Today’s world is modelled on the principle of instant gratification. Communication is immediate, cabs arrive in the blink of an eye, and food deliveries are promised in under 30 minutes. The payments industry has evolved to capitalize on this trend. But what is the direct impact of financial compliance on this rapidly growing sector?
Adapt or Become Invisible
Instant payments have become the norm in most markets now, supported by faster internet connectivity, and innovative banking technologies, and an increased customer demand for the same. The global real-time payments market is projected to increase by 30.6% CAGR between 2018 and 2025, according to Faster Payments Tracker.
Direct payment services are giving banks a run for their money. Traditional financial institutions have been forced to offer customers quick payment options or risk losing them to contemporary counterparts.

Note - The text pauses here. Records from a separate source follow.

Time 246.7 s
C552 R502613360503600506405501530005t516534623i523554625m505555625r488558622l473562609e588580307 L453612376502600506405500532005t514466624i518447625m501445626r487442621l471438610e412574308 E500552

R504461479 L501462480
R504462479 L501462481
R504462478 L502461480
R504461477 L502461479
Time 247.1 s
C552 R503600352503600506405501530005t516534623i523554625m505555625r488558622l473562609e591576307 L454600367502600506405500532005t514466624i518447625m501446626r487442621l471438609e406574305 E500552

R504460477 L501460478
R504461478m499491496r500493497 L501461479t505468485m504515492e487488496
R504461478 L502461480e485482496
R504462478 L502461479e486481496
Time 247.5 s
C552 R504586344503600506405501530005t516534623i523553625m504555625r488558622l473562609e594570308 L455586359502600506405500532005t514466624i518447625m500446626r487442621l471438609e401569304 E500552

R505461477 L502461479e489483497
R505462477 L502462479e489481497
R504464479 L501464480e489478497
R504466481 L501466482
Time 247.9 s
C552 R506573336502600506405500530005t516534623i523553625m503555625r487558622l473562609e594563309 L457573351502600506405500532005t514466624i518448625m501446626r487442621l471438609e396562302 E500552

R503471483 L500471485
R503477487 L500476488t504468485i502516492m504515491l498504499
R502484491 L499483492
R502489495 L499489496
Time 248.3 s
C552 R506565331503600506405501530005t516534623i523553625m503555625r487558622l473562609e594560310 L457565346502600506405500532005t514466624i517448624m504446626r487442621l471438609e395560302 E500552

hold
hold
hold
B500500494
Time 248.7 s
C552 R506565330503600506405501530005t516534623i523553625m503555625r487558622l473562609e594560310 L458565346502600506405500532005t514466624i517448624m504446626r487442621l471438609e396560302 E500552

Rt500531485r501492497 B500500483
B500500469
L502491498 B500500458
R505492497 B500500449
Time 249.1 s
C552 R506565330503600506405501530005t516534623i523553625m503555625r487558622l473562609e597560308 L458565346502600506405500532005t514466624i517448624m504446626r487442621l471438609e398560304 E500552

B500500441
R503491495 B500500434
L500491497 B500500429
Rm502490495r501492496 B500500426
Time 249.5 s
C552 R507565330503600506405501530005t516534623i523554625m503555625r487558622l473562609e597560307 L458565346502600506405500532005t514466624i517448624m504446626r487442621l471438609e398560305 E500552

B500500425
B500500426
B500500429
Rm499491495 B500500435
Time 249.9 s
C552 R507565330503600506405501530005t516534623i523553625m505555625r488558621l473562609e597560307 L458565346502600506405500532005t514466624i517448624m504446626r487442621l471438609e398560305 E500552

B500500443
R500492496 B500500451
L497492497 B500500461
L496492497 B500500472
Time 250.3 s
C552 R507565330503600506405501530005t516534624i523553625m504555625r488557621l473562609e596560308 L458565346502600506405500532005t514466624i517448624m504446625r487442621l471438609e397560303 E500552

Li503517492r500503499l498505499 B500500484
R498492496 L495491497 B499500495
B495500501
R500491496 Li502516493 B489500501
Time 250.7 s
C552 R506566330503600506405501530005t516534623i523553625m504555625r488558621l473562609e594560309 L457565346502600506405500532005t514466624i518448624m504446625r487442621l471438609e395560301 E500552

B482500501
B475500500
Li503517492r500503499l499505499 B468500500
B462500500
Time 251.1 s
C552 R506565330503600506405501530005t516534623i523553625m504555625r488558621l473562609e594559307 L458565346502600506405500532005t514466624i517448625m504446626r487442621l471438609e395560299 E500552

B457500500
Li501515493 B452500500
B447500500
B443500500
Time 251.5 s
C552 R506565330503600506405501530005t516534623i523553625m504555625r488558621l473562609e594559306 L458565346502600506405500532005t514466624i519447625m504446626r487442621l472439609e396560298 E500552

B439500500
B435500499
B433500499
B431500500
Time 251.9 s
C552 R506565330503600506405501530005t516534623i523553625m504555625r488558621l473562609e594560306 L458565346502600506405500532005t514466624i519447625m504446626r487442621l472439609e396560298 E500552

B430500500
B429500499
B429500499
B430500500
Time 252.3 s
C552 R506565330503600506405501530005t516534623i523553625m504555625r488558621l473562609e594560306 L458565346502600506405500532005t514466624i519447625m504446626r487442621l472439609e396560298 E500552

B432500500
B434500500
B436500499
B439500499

Even regulators are recognizing the trend. In Europe, a revised version of the Payment Services Directive includes third-party payment providers under its scope.
The AML Hiccups
Greater adoption of instant payments means that AML compliance and KYC screening time must also be faster. To ensure safety and legitimacy of transactions, any suspicious payments must be put on hold. This delays the transaction process, thereby defying the whole purpose of “real-time”.
The trouble with AML compliance is that it is traditionally designed to operate in a batch mode, according to Henry Balani, the Global Head of Strategic Affairs for Accuity Inc. The queueing up of fishy transactions meant for review, causes delays.
Time lags are accounted for in regular banking transactions. But instant payments demand immediate results. For B2B transactions, this delay is even more problematic because it can cause distrust between parties, sometimes even leading to lost business.
AML checks also throw up a lot of false-positive results. Take, for instance, the issue that a BuzzFeed reporter in the United States faced while trying to use Venmo to pay for a Cuban sandwich. His transaction was put under review, citing the mention of “Cuba”.
Since the US has a long-standing trade embargo with Cuba, just its mention prompted a payment suspension. A number of other cases involving references to sanctioned countries (like Syria) or other under-review terms have had similar outcomes. AML scanners need to ensure that only truly suspicious activities are flagged and legitimate transactions are not caught in the cross-fire.
AML services providers will have to upgrade their offerings to fulfill the need of the hour – speed and accuracy.
A number of third-party AML services now include real-time payment fraud detection software, augmented by cutting-edge technology like artificial intelligence, to help navigate these issues. Yet, screening algorithms and machine learning techniques have to become more sophisticated to reduce errors.
A basic criteria change, for the aforementioned case, would be to ensure that searches for sanctioned country names are limited to the address section.
Irrespective of market demands, payment screening should primarily focus on the safety and security of transactions. AML compliance ensures the stability of the online financial network as a whole. Solutions built on technology, regulatory suggestions, and customer feedback, can ensure that instant payments evolve to the highest benchmark of safety while continuing to drive the market.